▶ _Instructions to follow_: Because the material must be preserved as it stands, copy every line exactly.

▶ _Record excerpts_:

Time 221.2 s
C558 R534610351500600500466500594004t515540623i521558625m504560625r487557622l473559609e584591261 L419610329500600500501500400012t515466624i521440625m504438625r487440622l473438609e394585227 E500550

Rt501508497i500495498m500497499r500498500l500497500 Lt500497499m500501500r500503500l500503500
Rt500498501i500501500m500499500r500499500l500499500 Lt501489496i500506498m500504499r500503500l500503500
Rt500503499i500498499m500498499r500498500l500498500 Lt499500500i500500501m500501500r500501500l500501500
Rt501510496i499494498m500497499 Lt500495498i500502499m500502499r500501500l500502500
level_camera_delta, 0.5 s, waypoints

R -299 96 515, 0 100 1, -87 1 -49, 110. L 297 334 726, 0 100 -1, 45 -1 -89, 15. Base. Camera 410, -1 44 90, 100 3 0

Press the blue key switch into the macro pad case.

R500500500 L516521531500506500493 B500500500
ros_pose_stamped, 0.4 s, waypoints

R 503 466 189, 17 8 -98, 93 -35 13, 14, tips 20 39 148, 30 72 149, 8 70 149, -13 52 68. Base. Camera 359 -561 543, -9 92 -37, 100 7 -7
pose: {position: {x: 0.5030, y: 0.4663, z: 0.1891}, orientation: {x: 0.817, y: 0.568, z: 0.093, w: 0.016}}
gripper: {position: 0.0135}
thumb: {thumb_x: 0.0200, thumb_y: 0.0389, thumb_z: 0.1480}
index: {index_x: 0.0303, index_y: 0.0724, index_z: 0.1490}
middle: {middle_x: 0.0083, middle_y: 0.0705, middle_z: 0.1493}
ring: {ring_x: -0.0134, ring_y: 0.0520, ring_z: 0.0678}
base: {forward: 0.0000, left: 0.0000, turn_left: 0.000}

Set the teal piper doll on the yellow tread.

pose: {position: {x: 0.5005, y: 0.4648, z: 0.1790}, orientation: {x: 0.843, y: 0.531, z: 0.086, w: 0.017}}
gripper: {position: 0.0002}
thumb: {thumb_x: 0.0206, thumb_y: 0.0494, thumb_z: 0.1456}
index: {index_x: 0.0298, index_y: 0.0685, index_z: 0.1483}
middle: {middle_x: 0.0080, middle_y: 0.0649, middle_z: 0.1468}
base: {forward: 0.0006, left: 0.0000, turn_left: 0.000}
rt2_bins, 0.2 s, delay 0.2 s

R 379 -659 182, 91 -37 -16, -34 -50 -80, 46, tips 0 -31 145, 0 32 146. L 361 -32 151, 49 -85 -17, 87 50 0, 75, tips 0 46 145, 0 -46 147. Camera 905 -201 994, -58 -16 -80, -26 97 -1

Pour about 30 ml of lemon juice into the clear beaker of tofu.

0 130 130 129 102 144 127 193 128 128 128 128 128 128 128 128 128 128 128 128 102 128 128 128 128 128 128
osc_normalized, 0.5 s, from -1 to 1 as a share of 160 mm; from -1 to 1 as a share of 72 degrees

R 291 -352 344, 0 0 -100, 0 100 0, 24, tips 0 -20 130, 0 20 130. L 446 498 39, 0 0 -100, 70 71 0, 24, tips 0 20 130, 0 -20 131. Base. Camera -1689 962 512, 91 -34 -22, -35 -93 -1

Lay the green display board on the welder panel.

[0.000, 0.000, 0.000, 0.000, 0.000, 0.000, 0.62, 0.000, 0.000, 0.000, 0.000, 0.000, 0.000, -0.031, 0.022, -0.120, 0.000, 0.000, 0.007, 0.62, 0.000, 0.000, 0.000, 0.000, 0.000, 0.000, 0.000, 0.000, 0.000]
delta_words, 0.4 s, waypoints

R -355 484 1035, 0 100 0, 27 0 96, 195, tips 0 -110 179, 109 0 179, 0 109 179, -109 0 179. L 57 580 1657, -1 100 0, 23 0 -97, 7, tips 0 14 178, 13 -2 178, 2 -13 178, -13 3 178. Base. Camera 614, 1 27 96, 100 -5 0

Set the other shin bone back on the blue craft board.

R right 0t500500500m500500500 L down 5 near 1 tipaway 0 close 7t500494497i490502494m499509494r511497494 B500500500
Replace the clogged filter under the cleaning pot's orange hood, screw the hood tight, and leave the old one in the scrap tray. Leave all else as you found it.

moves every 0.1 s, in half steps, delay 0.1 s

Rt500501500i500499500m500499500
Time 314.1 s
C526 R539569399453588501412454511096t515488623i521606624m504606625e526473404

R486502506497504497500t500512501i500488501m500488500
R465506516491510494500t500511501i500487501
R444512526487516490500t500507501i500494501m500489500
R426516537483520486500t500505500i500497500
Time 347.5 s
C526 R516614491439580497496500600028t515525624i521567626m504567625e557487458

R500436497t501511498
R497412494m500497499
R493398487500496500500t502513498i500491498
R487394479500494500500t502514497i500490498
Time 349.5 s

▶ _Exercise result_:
Time 221.2 s
C558 R534610351500600500466500594004t515540623i521558625m504560625r487557622l473559609e584591261 L419610329500600500501500400012t515466624i521440625m504438625r487440622l473438609e394585227 E500550

Rt501508497i500495498m500497499r500498500l500497500 Lt500497499m500501500r500503500l500503500
Rt500498501i500501500m500499500r500499500l500499500 Lt501489496i500506498m500504499r500503500l500503500
Rt500503499i500498499m500498499r500498500l500498500 Lt499500500i500500501m500501500r500501500l500501500
Rt501510496i499494498m500497499 Lt500495498i500502499m500502499r500501500l500502500
level_camera_delta, 0.5 s, waypoints

R -299 96 515, 0 100 1, -87 1 -49, 110. L 297 334 726, 0 100 -1, 45 -1 -89, 15. Base. Camera 410, -1 44 90, 100 3 0

Press the blue key switch into the macro pad case.

R500500500 L516521531500506500493 B500500500
ros_pose_stamped, 0.4 s, waypoints

R 503 466 189, 17 8 -98, 93 -35 13, 14, tips 20 39 148, 30 72 149, 8 70 149, -13 52 68. Base. Camera 359 -561 543, -9 92 -37, 100 7 -7
pose: {position: {x: 0.5030, y: 0.4663, z: 0.1891}, orientation: {x: 0.817, y: 0.568, z: 0.093, w: 0.016}}
gripper: {position: 0.0135}
thumb: {thumb_x: 0.0200, thumb_y: 0.0389, thumb_z: 0.1480}
index: {index_x: 0.0303, index_y: 0.0724, index_z: 0.1490}
middle: {middle_x: 0.0083, middle_y: 0.0705, middle_z: 0.1493}
ring: {ring_x: -0.0134, ring_y: 0.0520, ring_z: 0.0678}
base: {forward: 0.0000, left: 0.0000, turn_left: 0.000}

Set the teal piper doll on the yellow tread.

pose: {position: {x: 0.5005, y: 0.4648, z: 0.1790}, orientation: {x: 0.843, y: 0.531, z: 0.086, w: 0.017}}
gripper: {position: 0.0002}
thumb: {thumb_x: 0.0206, thumb_y: 0.0494, thumb_z: 0.1456}
index: {index_x: 0.0298, index_y: 0.0685, index_z: 0.1483}
middle: {middle_x: 0.0080, middle_y: 0.0649, middle_z: 0.1468}
base: {forward: 0.0006, left: 0.0000, turn_left: 0.000}
rt2_bins, 0.2 s, delay 0.2 s

R 379 -659 182, 91 -37 -16, -34 -50 -80, 46, tips 0 -31 145, 0 32 146. L 361 -32 151, 49 -85 -17, 87 50 0, 75, tips 0 46 145, 0 -46 147. Camera 905 -201 994, -58 -16 -80, -26 97 -1

Pour about 30 ml of lemon juice into the clear beaker of tofu.

0 130 130 129 102 144 127 193 128 128 128 128 128 128 128 128 128 128 128 128 102 128 128 128 128 128 128
osc_normalized, 0.5 s, from -1 to 1 as a share of 160 mm; from -1 to 1 as a share of 72 degrees

R 291 -352 344, 0 0 -100, 0 100 0, 24, tips 0 -20 130, 0 20 130. L 446 498 39, 0 0 -100, 70 71 0, 24, tips 0 20 130, 0 -20 131. Base. Camera -1689 962 512, 91 -34 -22, -35 -93 -1

Lay the green display board on the welder panel.

[0.000, 0.000, 0.000, 0.000, 0.000, 0.000, 0.62, 0.000, 0.000, 0.000, 0.000, 0.000, 0.000, -0.031, 0.022, -0.120, 0.000, 0.000, 0.007, 0.62, 0.000, 0.000, 0.000, 0.000, 0.000, 0.000, 0.000, 0.000, 0.000]
delta_words, 0.4 s, waypoints

R -355 484 1035, 0 100 0, 27 0 96, 195, tips 0 -110 179, 109 0 179, 0 109 179, -109 0 179. L 57 580 1657, -1 100 0, 23 0 -97, 7, tips 0 14 178, 13 -2 178, 2 -13 178, -13 3 178. Base. Camera 614, 1 27 96, 100 -5 0

Set the other shin bone back on the blue craft board.

R right 0t500500500m500500500 L down 5 near 1 tipaway 0 close 7t500494497i490502494m499509494r511497494 B500500500
Replace the clogged filter under the cleaning pot's orange hood, screw the hood tight, and leave the old one in the scrap tray. Leave all else as you found it.

moves every 0.1 s, in half steps, delay 0.1 s

Rt500501500i500499500m500499500
Time 314.1 s
C526 R539569399453588501412454511096t515488623i521606624m504606625e526473404

R486502506497504497500t500512501i500488501m500488500
R465506516491510494500t500511501i500487501
R444512526487516490500t500507501i500494501m500489500
R426516537483520486500t500505500i500497500
Time 347.5 s
C526 R516614491439580497496500600028t515525624i521567626m504567625e557487458

R500436497t501511498
R497412494m500497499
R493398487500496500500t502513498i500491498
R487394479500494500500t502514497i500490498
Time 349.5 s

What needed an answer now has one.